1. イベリコ豚とは?どんな特徴がある?

イベリコ豚の「イベリコ」とは、スペインとポルトガルのあるイベリア半島のことを指す。イベリコ豚はイベリア半島原産種の子孫であると考えられており、現在はイベリア半島の中央部、スペイン南西部で主に飼育されている。
黒脚の豚
イベリコ豚の特徴は、皮膚の色や硬い毛質だ。黒い脚と爪をもっていることが多く、pata negra(スペイン語で「黒い脚」)と呼ばれることもある。ただし、必ずしも黒い脚や爪をもつわけではなく、ほかの種類の豚にも同様の特徴が見られる場合もあるため、正確に見分ける基準とはならない。
イベリコ豚の品種
イベリコ豚には、イベリア種100%の純血種と、イベリア種とデュロック種(アメリカ起源の赤毛の豚)の交配種がある。交配種の場合、イベリコ豚と称することができるのはイベリア種50%以上のものに限られている。また、スペイン政府の認証が必要だ。
肉質の特徴
イベリコ豚は、脂肪を筋肉組織内に浸透させる力をもつといわれる。豚肉の脂が肉に混ざりやすいため、霜降りが少ないというのがイベリコ豚の肉質の特徴だ。この特徴はイベリア種100%に近付くほど顕著になり、逆に混血50%に近付くほど霜降りが多くなる。また、メス系統100%は肉質がやや硬めであるのに対し、オス系統100%やイベリア種75%とデュロック種25%の交配種は、比較的柔らかいというように、品種による違いもある。
2. イベリコ豚のベジョータは最高ランク!

イベリコ豚はどれも高級品と思われがちだが、実際は日本に輸出されるもののほとんどが高級品ではない。イベリコ豚には3つに分けられたランクがあり、安く大量に出荷されるものはほとんどが最低ランクなのだ。イベリコ豚のランクについて解説しよう。
「ベジョータ」:最高ランク
ベジョータ(BELLOTA)は、すべてのイベリコ豚のうちわずか10%ほどという希少な最高級イベリコ豚である。ベジョータとは「どんぐり」という意味のスペイン語で、その名の通りどんぐりを食べて育つ。ベジョータとして認定されるには、ほかにも次のような厳しい条件をクリアする必要がある。
- デエサ(どんぐりの森)でモンタネーラ(放牧)により育つ。
- モンタネーラ中はどんぐりをはじめ自然物のみを食べ、飼料は与えられない。
- 出生後の飼育期間が最低14ヶ月間。
- 最低重量やモンタネーラ中の体重増加量などが細かく決められている。
- モンタネーラの期間や屠畜の期間も決められている。
「セボ・デ・カンポ」:2番目のランク
2番目のランクであるセボ・デ・カンポ(CEBO DE CAMPO)は、デエサでモンタネーラされるという点はベジョータと同様だが、どんぐりではなく草などの自然物や飼料を食べて育つ。

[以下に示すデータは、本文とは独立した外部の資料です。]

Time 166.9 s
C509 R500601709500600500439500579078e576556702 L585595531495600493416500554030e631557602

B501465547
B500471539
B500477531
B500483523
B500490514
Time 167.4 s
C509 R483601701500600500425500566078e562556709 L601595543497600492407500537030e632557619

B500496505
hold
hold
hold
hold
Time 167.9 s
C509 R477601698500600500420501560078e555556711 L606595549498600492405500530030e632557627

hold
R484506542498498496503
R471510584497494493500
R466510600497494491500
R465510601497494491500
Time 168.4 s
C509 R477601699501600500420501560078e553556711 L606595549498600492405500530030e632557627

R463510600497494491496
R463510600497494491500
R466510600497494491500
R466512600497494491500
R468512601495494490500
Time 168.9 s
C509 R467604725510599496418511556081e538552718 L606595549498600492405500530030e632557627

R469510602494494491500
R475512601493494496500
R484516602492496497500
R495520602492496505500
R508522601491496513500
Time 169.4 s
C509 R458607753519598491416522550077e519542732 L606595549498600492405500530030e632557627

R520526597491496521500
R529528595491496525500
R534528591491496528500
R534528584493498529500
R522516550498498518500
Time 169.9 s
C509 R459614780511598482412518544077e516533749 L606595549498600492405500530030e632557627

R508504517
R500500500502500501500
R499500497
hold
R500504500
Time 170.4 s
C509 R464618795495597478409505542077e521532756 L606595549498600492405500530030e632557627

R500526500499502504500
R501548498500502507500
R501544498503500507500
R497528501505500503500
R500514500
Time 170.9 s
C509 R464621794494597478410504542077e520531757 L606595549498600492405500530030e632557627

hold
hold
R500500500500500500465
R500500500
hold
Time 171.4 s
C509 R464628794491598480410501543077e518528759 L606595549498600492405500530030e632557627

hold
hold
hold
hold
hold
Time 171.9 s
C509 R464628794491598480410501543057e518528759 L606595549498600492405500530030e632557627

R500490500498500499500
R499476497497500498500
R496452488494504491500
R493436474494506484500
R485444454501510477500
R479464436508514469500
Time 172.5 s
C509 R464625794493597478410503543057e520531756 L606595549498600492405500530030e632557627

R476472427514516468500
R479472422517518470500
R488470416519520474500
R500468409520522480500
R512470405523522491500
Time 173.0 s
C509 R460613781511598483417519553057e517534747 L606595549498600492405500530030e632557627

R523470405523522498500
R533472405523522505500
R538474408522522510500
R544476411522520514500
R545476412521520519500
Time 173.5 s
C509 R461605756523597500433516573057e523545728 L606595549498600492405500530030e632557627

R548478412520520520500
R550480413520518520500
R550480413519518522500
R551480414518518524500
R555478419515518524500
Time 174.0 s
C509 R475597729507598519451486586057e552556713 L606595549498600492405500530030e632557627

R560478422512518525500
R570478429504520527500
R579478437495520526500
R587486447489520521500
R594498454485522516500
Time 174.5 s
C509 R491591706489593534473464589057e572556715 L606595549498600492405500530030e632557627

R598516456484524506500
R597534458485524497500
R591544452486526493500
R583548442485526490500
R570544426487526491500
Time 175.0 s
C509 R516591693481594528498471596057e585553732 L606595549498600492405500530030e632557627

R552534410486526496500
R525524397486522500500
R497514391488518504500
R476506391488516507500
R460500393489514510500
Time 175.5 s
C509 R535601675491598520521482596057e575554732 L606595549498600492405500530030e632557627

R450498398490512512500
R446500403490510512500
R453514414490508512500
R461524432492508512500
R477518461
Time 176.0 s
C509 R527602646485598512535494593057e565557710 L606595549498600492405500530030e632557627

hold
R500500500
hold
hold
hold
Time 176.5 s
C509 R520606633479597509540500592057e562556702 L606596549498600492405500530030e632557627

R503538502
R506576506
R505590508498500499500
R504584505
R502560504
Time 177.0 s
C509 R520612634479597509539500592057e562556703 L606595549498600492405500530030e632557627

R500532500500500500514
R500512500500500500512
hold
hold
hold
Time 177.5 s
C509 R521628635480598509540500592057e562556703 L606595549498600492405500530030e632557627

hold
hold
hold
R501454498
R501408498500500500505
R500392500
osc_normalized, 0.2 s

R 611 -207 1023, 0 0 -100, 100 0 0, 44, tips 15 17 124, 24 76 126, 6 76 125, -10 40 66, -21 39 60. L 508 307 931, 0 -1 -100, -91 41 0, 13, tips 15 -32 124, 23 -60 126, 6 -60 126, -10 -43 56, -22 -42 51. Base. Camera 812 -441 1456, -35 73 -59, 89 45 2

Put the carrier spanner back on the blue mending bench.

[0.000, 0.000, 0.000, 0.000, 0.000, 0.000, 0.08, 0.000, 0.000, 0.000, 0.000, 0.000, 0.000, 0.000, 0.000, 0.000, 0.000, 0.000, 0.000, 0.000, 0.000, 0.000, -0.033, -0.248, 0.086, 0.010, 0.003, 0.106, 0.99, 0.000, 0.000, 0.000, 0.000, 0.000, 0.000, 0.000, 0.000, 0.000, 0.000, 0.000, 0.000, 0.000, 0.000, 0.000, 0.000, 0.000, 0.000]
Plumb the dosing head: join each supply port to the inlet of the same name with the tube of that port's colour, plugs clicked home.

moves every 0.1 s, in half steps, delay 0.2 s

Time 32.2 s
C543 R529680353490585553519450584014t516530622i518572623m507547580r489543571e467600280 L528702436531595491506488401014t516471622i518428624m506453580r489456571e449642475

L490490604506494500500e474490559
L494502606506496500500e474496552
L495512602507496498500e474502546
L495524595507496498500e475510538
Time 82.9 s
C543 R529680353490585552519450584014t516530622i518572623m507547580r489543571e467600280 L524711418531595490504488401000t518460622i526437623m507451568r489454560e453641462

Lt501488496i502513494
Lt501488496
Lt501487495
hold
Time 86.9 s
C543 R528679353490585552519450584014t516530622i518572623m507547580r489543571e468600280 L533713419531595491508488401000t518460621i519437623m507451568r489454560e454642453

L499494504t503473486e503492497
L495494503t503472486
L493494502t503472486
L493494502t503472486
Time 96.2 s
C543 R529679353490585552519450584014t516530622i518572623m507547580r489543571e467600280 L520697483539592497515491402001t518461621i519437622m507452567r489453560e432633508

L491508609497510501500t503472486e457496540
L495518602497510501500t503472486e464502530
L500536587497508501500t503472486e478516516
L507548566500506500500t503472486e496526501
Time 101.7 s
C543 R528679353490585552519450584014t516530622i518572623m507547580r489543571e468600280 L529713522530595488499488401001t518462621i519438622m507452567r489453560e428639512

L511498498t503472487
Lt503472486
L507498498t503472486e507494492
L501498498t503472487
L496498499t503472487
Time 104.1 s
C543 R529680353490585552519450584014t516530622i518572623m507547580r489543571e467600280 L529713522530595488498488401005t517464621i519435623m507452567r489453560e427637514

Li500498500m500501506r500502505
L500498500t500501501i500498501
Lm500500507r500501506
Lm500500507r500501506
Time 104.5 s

また、最低12ヶ月間の飼育期間が定められている。
「セボ」:3番目のランク
3番目のランクであるセボ(CEBO)は、モンタネーラではなく狭い豚舎で穀物飼料を食べながら育つ。50%の交配種が多く、ほかのランクに比べ飼育期間も最低10ヶ月と短い。大量に飼育されるため、安価なイベリコ豚として日本にも多く流通している。
3. イベリコ豚の味わい方

イベリコ豚を入手したら、特別な調理をするべきかと構えてしまうかもしれない。しかし、一般的な豚肉料理に使うだけでも、イベリコ豚の美味しさを気軽に味わうことができる。次のような食べ方がおすすめだ。
イベリコ豚の定番料理
- ステーキ:厚めのイベリコ豚を食べるなら、シンプルなトンテキが美味しい。
- しゃぶしゃぶ:薄切りならシンプルにしゃぶしゃぶでいただこう。冷しゃぶもおすすめだ。
- メンチカツ:ミンチのイベリコ豚はメンチカツが定番だ。つなぎを少なめにして肉の旨みを味わおう。
- 角煮:イベリコ豚は甘辛い味との相性もよい。バラ肉のブロックは、中華風角煮で食べよう。
- 生姜焼き:いつもの料理も、濃厚で旨みの強いイベリコ豚で作ると一段と美味しい。
ハモン・イベリコ(イベリコ豚の生ハム)の食べ方
イベリコ豚は、生ハムに加工されたものも多い。そのままつまみとして食べたり、サンドイッチやサラダの具材にしたりするのがおすすめだ。冷蔵庫から出してすぐよりも、30分~1時間ほど常温に出してから食べると、口に入れたときに脂が溶け出してより美味しい。
結論
イベリコ豚にはランクがあり、最高ランクであるベジョータは非常に希少なため、なかなかお目にかかれない。国内で入手するには、ネットショップを利用するのが確実だ。ハモン・イベリコはつまみとして少し常温に出してから食べよう。精肉もシンプルな調理法で素材の味を楽しむ食べ方がおすすめである。